Он раскурил свой сигарный окурок. Было видно, что он хочет спать. Потом он слегка склонил голову на грудь, и тогда Гурьянов ловким и быстрым движением достал свои давешние записки из бокового кармана, чтобы передать их князю. Тот вряд ли бы взял, тогда Лашков-Гурьянов закинул бы их за диван. Но проклятый голландец не спал и не дремал даже. Он просто так сидел и вдруг вскинул голову, когда бумаги уже были в руке Гурьянова.
— Дать сюда! — не поднимаясь с места, довольно вялым голосом сказал голландец. И тотчас же Гурьянов увидел перед собой ствол пистолета, ствол «вальтера», направленный ему в грудь.
— Именно это я и хотел, — произнес услужливым, паточным голосом Гурьянов. — Именно это. Случайно вспомнил, здесь, в нагрудном кармане…
— Можно молчать! — опять распорядился голландец. — Иначе — фаер!
Пистолет все еще был в его большой руке.
А князю голландец сказал совсем загадочные слова:
— Вы не есть больше князь. Никогда.
— Как это не есть? — обиделся Голицын.
— Так. Был и нет.
— Как был и нет? — опять не понял старичок.
— Я забрал, — произнес товарищ Вицбул, пряча «вальтер» в кобуру. — Финиш.

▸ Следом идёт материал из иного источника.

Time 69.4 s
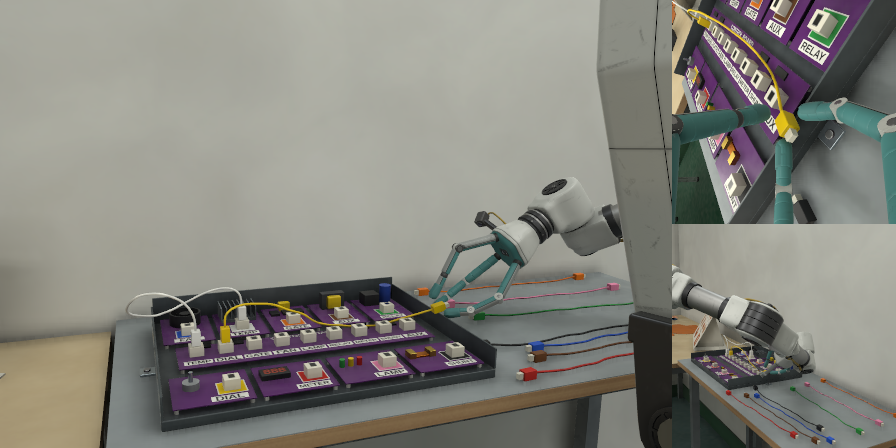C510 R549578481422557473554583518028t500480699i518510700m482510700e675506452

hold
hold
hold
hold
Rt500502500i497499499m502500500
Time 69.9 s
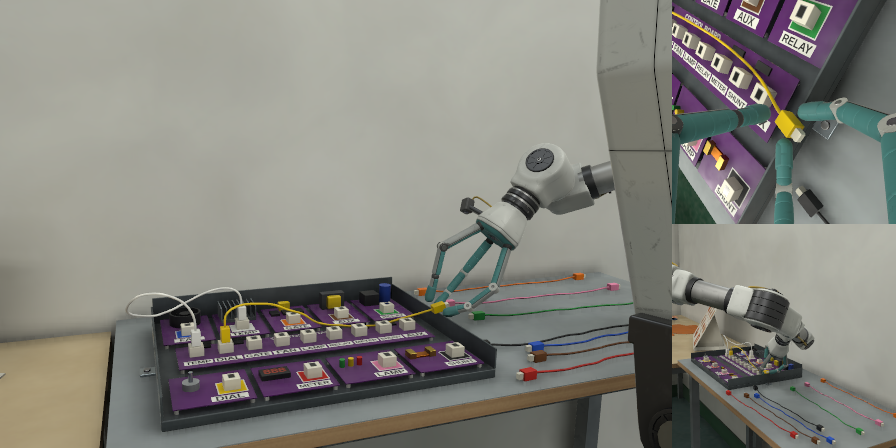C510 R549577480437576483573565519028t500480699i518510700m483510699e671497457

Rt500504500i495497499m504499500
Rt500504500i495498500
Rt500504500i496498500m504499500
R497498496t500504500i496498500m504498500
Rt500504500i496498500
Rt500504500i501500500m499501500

И можно молчать!
Ровно в четыре часа пополуночи Лизарев снял трубку и сказал:
— Господину Гурьянову не звонить, они отдыхают! Связь с Псковом будет восстановлена, когда рассветет. Кто говорит? Командир взвода охраны Лизарев говорит, лично.
«Гестаповцы» снимали с вешалки шинели, бывший князь Голицын, разжалованный нынче товарищем Вицбулом, тоже поднялся.

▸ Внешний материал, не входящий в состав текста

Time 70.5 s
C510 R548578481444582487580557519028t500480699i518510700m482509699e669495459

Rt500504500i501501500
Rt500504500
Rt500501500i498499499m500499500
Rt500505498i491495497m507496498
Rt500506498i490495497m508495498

— А вы, дедуля, не торопитесь, — посоветовал ему Лизарев, — над вами не каплет. Вы посидите здесь, отдохните. А если до утра кто узнает, что тут случилось, вас эти гости тоже увезут. Понятно — куда?
И, обернувшись к Гурьянову, велел:
— Одевайся. Отдельное приглашение требуется?
Сани дожидались у крыльца. Игорь делал вид, что дремлет. Впятером они едва взгромоздились на чемоданы и ящики с документами разведывательно-диверсионной школы. Ворота Лизарев отворил сам и сам их аккуратно заложил бревном и запер на замок. Своему заместителю он сказал деловито:
— Довезу до шоссе, пересядут в свою машину, и вернусь мигом. Шнапс наш не выпил? Береги, жди!
Немца качало спросонья и от выпитого шнапса. Он тотчас же вновь завалился на нары. Лизарев-Лазарев крепко обнял Гурьянова за талию, Игорь сильно полоснул коней, мимо помчались ели и сосны в снегу.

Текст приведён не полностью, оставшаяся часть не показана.